C’est au détour d’un scroll sur TikTok que je suis tombé sur une véritable pépite : l’artiste Gaouta. Impossible de ne pas s’arrêter net et de pas vous le partager. Avec son single « Endorphine », elle dévoile un univers qui ne ressemble à aucun autre.
Une formule unique : New Wave, Post-Punk et Darija
Gaouta façonne une musique hybride à la frontière de la New Wave et du Post Punk, portée par des textes chantés en darija (l’arabe dialectal marocain). Le résultat ? Une musique au charme fou, empreinte d’une mélancolie brute qui touche droit au cœur avec des lignes de basse froides, des synthétiseurs obsédants et des rythmiques minimalistes. Ce style, elle l’a elle-même baptisé l’Arabo Wave ou c’est son attaché de presse, j’en sais rien mais je prends.
Gaouta compose, enregistre et interprète l’intégralité de ses morceaux seule. Elle a également fondé Atonale, une maison d’édition féministe doublée d’un studio de graphisme. En bref, une artiste complète qui mérite d’être calé dans votre playlist (et aussi dans mes artistes féminines punk à découvrir).
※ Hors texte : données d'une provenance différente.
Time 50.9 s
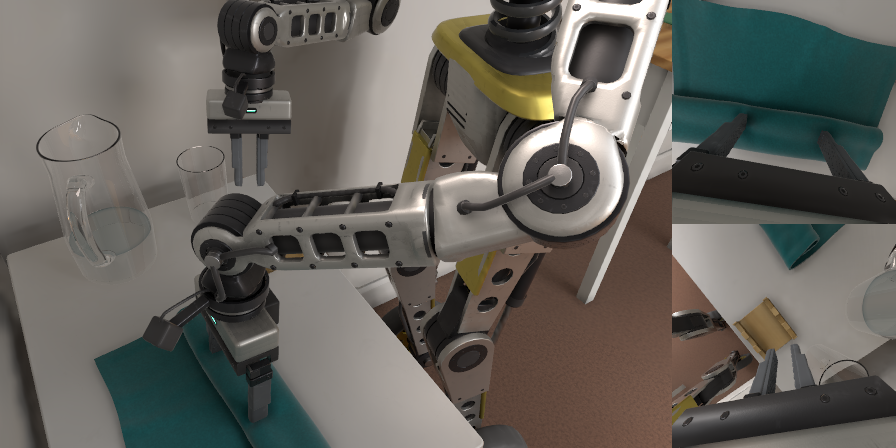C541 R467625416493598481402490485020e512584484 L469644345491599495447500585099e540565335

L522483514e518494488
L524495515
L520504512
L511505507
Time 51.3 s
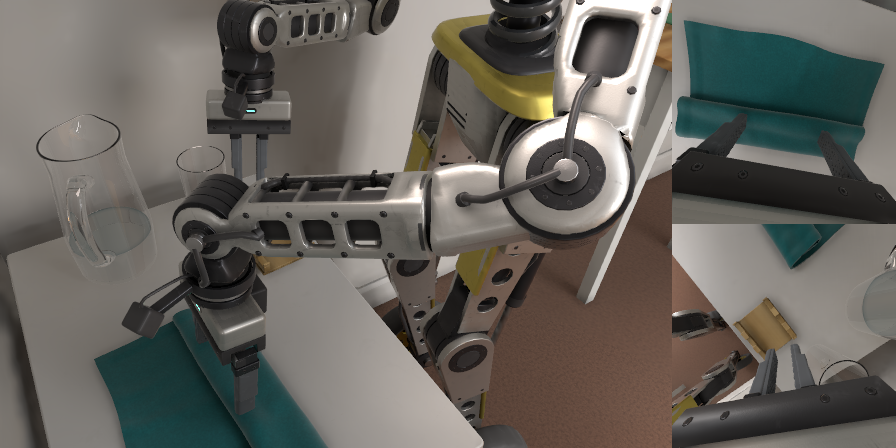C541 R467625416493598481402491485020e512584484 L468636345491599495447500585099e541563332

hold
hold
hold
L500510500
Ses dates de concert et le reste :
20.08 Douarnenez
12.09 Tanger
20.09 Paris
Le Darija, cette langue de la rue qui mélange arabe, français, espagnol et berbère selon les régions, a un point commun insoupçonné avec le post-punk : les deux sont nés du bricolage. Le post-punk, à la fin des années 70, c’est une bande de gamins qui n’avaient ni la virtuosité ni le pognon du rock établi, et qui ont retourné ce manque en langage — guitares désaccordées, basses en avant, boîtes à rythmes cheap, tout ça pour dire quelque chose de neuf avec les moyens du bord. Le Darija fonctionne pareil : une langue hybride, sans grammaire figée dans un académisme quelconque, qui pioche partout et recompose au fil de l’usage, portée par la rue plutôt que par les institutions. Et c’est peut-être pour ça que la scène marocaine actuelle — des groupes qui posent des textes en Darija sur des rythmiques sombres et anguleuses, quelque part entre Joy Division et la Gnaoua — sonne aussi juste : deux esthétiques du manque de moyens transformé en identité, deux langages qui refusent le poli pour dire le réel.